I want to thank Christine and Vic for inviting me to participate in this Workshop.  I enjoyed having the opportunity to read Heather Field’s article, Checking In on “Check-the-Box.”  The article provides a useful survey of the practical consequences of the introduction of the elective entity classification scheme.  Field also insightfully places the election in a broader tax policy context. 

The credit crisis provides an auspicious moment to read and reflect on Checking In. These days, it is easy to see echoes of that crisis throughout the American economy.  For a tax specialist, the broad impact of the check-the-box election that Professor Field describes presents the strongest parallel.  As Field persuasively argues, the introduction of the election has had both much-touted advantages and more obscure costs.  In a sense, the question Field’s article asks is whether today’s regulatory status quo gives private actors too much freedom or not enough—the same sort of question now being asked in the financial sector.

In recent years, financial innovation has made it possible for banks and other financial institutions to reallocate risk freely.  Likewise, the check-the-box election grants taxpayers the freedom to choose and even change the tax classification of entities.  Frictions that once constrained behavior have either simply fallen away (thanks to the increasing sophistication of our financial architecture) or been eliminated (through regulatory change). 

In many respects, the resulting autonomy has been a blessing. The concerns raised by Field’s article suggest that—in entity classification no less than financial markets— it may also be something of a curse.  Simply put, by liberating entities from the strictures of a mandatory classification regime, the check-the-box election leaves policymakers with the unenviable task of affirmatively deciding what, if any, limits to that freedom should be imposed. 

Obviously, as Professor Polsky has noted, some limits are imposed on, rather than by, the Treasury.  Beyond those basic, and often arbitrary, Congressional requirements (e.g., unless Congress declares otherwise, a state law corporation must be treated as either a “C” or an “S” corporation for tax purposes), the regulators at Treasury have a great deal of discretion.  The information on check-the-box usage that Field presents invites important questions about the ways that taxpayers are allowed to use—and perhaps misuse—check-the-box elections. 

Why, for example, should taxpayers be permitted to file 150,000 elections to treat non-corporate domestic entities as corporations for tax purposes?  With the possible exception of the Kintner doctors, no one has ever needed help securing corporate tax treatment for a domestic entity.  Field offers several plausible explanations to that particular puzzle (footnote 118), but the simple truth is that we have no comprehensive understanding of why and how taxpayers use check-the-box elections. 

As a result, the contours of the systemic impact of check-the-box remain largely unmapped.  Field’s article provides a tantalizing glimpse into how the election has affected taxpayer behavior.  Paired with a decade’s worth of worry about the effects of check-the-box, particularly on the international side, Field’s data is discouraging.  Even though the impact of the credit crisis has been surprisingly broad and deep, it still seems unlikely that we are headed toward a financial apocalypse.  If Field is right, the tax system may not be so lucky. 

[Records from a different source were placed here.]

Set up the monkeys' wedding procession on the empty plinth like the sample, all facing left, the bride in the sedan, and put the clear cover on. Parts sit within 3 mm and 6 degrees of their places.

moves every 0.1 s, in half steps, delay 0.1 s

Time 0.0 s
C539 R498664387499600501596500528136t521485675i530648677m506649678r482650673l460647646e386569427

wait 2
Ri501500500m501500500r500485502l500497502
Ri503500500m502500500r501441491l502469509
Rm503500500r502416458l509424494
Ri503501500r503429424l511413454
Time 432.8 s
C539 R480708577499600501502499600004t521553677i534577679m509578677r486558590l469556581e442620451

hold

Could the ultimate effect of the check-the-box election be, as Field suggests, the complete unraveling of our current “multi-regime system”?  If so, are there limitations—short of entirely eliminating the election—that could forestall such a collapse?  Would eliminating the possibility of elective classification changes (which, according to Field’s data, constitute a surprisingly high 30% of all check-the-box elections) and the virtual transactions they produce help to stanch the bleeding?  More generally, given the information about taxpayer behavior that Field has uncovered, what limitations on check-the-box elections would be appropriate?

Field invites such questions, but ultimately does not answer them.  It would be interesting to hear what Field would do, with the benefit of hindsight, if she were put in the shoes of the creators of the election.  Assuming she was forced to take the “multi-regime system” and the per se corporate treatment of corporations for granted, what would she have created to replace the Kintner regulations?  My guess is that the check-the-box regulations granted taxpayers far more autonomy than was necessary.  Knowing what we know now, could we create a classification regime that avoids the worst excesses of (in David Bradford’s terminology) (i) the rule and compliance complexity of the Kintner regulations on the one hand and (ii) the transactional complexity of check-the-box on the other?